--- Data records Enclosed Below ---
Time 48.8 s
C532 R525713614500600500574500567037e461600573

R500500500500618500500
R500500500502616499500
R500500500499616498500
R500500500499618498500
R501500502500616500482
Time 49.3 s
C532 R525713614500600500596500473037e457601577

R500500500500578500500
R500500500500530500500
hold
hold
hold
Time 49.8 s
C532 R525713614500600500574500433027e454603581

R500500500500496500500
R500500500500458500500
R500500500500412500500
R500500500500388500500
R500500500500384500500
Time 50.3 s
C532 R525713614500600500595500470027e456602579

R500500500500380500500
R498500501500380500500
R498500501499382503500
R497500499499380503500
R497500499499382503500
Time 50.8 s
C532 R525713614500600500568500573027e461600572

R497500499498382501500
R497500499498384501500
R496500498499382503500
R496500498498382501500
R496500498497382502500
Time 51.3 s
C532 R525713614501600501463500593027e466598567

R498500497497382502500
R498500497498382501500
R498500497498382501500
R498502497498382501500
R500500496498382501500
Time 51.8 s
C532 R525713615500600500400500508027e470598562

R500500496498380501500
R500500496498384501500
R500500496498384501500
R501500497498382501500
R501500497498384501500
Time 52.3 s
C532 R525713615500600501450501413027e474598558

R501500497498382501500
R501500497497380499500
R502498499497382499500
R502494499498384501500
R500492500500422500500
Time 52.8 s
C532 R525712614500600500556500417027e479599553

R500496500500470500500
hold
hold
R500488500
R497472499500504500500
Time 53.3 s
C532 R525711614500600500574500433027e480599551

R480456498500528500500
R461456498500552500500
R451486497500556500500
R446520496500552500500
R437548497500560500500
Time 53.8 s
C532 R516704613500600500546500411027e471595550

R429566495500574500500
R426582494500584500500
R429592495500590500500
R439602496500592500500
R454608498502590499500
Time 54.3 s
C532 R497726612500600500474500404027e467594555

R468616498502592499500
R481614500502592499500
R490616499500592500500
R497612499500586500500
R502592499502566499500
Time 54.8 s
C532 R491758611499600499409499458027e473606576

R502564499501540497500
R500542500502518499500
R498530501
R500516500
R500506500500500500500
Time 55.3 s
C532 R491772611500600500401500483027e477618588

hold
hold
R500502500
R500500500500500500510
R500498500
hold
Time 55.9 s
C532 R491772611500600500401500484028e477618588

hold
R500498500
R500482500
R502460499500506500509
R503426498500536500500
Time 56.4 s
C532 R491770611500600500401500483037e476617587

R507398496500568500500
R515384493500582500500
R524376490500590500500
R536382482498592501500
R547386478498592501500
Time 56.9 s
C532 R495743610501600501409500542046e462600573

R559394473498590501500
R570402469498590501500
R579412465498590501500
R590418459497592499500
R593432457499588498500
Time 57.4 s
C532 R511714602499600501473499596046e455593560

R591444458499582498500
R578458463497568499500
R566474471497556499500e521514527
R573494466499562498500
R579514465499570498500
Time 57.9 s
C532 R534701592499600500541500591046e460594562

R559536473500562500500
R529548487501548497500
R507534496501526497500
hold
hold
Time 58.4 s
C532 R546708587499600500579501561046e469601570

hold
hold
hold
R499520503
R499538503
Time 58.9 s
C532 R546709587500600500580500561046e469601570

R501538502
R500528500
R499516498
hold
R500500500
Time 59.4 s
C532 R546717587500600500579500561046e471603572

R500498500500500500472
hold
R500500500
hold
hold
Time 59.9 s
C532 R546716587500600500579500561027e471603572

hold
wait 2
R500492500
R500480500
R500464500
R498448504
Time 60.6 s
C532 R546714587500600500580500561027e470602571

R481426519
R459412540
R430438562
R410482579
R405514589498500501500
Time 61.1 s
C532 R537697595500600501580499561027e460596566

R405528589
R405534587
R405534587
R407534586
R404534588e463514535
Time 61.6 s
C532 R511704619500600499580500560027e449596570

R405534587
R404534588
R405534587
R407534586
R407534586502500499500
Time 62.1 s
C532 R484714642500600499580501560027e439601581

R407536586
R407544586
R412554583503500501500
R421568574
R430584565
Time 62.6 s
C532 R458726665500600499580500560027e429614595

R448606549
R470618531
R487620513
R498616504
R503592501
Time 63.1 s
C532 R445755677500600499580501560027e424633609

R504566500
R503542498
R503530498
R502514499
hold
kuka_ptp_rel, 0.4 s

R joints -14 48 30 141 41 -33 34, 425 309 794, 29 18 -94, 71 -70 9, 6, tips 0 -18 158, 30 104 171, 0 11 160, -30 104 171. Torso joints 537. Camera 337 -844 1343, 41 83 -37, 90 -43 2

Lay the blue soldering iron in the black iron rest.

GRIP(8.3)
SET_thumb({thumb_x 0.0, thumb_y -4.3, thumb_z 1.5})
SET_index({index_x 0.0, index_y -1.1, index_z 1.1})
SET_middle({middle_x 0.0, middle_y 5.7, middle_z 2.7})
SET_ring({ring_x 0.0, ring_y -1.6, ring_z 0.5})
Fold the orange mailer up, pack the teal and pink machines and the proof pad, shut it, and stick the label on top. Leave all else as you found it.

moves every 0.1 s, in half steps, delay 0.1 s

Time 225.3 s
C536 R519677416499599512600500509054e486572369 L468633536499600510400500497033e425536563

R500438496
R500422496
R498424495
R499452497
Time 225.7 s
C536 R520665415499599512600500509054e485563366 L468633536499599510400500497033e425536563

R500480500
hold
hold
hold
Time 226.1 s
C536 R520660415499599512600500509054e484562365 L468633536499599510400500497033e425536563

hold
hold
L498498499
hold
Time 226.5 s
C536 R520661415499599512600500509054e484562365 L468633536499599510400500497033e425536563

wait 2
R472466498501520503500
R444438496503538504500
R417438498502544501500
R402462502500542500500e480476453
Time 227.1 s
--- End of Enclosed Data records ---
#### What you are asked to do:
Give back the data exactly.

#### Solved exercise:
Time 48.8 s
C532 R525713614500600500574500567037e461600573

R500500500500618500500
R500500500502616499500
R500500500499616498500
R500500500499618498500
R501500502500616500482
Time 49.3 s
C532 R525713614500600500596500473037e457601577

R500500500500578500500
R500500500500530500500
hold
hold
hold
Time 49.8 s
C532 R525713614500600500574500433027e454603581

R500500500500496500500
R500500500500458500500
R500500500500412500500
R500500500500388500500
R500500500500384500500
Time 50.3 s
C532 R525713614500600500595500470027e456602579

R500500500500380500500
R498500501500380500500
R498500501499382503500
R497500499499380503500
R497500499499382503500
Time 50.8 s
C532 R525713614500600500568500573027e461600572

R497500499498382501500
R497500499498384501500
R496500498499382503500
R496500498498382501500
R496500498497382502500
Time 51.3 s
C532 R525713614501600501463500593027e466598567

R498500497497382502500
R498500497498382501500
R498500497498382501500
R498502497498382501500
R500500496498382501500
Time 51.8 s
C532 R525713615500600500400500508027e470598562

R500500496498380501500
R500500496498384501500
R500500496498384501500
R501500497498382501500
R501500497498384501500
Time 52.3 s
C532 R525713615500600501450501413027e474598558

R501500497498382501500
R501500497497380499500
R502498499497382499500
R502494499498384501500
R500492500500422500500
Time 52.8 s
C532 R525712614500600500556500417027e479599553

R500496500500470500500
hold
hold
R500488500
R497472499500504500500
Time 53.3 s
C532 R525711614500600500574500433027e480599551

R480456498500528500500
R461456498500552500500
R451486497500556500500
R446520496500552500500
R437548497500560500500
Time 53.8 s
C532 R516704613500600500546500411027e471595550

R429566495500574500500
R426582494500584500500
R429592495500590500500
R439602496500592500500
R454608498502590499500
Time 54.3 s
C532 R497726612500600500474500404027e467594555

R468616498502592499500
R481614500502592499500
R490616499500592500500
R497612499500586500500
R502592499502566499500
Time 54.8 s
C532 R491758611499600499409499458027e473606576

R502564499501540497500
R500542500502518499500
R498530501
R500516500
R500506500500500500500
Time 55.3 s
C532 R491772611500600500401500483027e477618588

hold
hold
R500502500
R500500500500500500510
R500498500
hold
Time 55.9 s
C532 R491772611500600500401500484028e477618588

hold
R500498500
R500482500
R502460499500506500509
R503426498500536500500
Time 56.4 s
C532 R491770611500600500401500483037e476617587

R507398496500568500500
R515384493500582500500
R524376490500590500500
R536382482498592501500
R547386478498592501500
Time 56.9 s
C532 R495743610501600501409500542046e462600573

R559394473498590501500
R570402469498590501500
R579412465498590501500
R590418459497592499500
R593432457499588498500
Time 57.4 s
C532 R511714602499600501473499596046e455593560

R591444458499582498500
R578458463497568499500
R566474471497556499500e521514527
R573494466499562498500
R579514465499570498500
Time 57.9 s
C532 R534701592499600500541500591046e460594562

R559536473500562500500
R529548487501548497500
R507534496501526497500
hold
hold
Time 58.4 s
C532 R546708587499600500579501561046e469601570

hold
hold
hold
R499520503
R499538503
Time 58.9 s
C532 R546709587500600500580500561046e469601570

R501538502
R500528500
R499516498
hold
R500500500
Time 59.4 s
C532 R546717587500600500579500561046e471603572

R500498500500500500472
hold
R500500500
hold
hold
Time 59.9 s
C532 R546716587500600500579500561027e471603572

hold
wait 2
R500492500
R500480500
R500464500
R498448504
Time 60.6 s
C532 R546714587500600500580500561027e470602571

R481426519
R459412540
R430438562
R410482579
R405514589498500501500
Time 61.1 s
C532 R537697595500600501580499561027e460596566

R405528589
R405534587
R405534587
R407534586
R404534588e463514535
Time 61.6 s
C532 R511704619500600499580500560027e449596570

R405534587
R404534588
R405534587
R407534586
R407534586502500499500
Time 62.1 s
C532 R484714642500600499580501560027e439601581

R407536586
R407544586
R412554583503500501500
R421568574
R430584565
Time 62.6 s
C532 R458726665500600499580500560027e429614595

R448606549
R470618531
R487620513
R498616504
R503592501
Time 63.1 s
C532 R445755677500600499580501560027e424633609

R504566500
R503542498
R503530498
R502514499
hold
kuka_ptp_rel, 0.4 s

R joints -14 48 30 141 41 -33 34, 425 309 794, 29 18 -94, 71 -70 9, 6, tips 0 -18 158, 30 104 171, 0 11 160, -30 104 171. Torso joints 537. Camera 337 -844 1343, 41 83 -37, 90 -43 2

Lay the blue soldering iron in the black iron rest.

GRIP(8.3)
SET_thumb({thumb_x 0.0, thumb_y -4.3, thumb_z 1.5})
SET_index({index_x 0.0, index_y -1.1, index_z 1.1})
SET_middle({middle_x 0.0, middle_y 5.7, middle_z 2.7})
SET_ring({ring_x 0.0, ring_y -1.6, ring_z 0.5})
Fold the orange mailer up, pack the teal and pink machines and the proof pad, shut it, and stick the label on top. Leave all else as you found it.

moves every 0.1 s, in half steps, delay 0.1 s

Time 225.3 s
C536 R519677416499599512600500509054e486572369 L468633536499600510400500497033e425536563

R500438496
R500422496
R498424495
R499452497
Time 225.7 s
C536 R520665415499599512600500509054e485563366 L468633536499599510400500497033e425536563

R500480500
hold
hold
hold
Time 226.1 s
C536 R520660415499599512600500509054e484562365 L468633536499599510400500497033e425536563

hold
hold
L498498499
hold
Time 226.5 s
C536 R520661415499599512600500509054e484562365 L468633536499599510400500497033e425536563

wait 2
R472466498501520503500
R444438496503538504500
R417438498502544501500
R402462502500542500500e480476453
Time 227.1 s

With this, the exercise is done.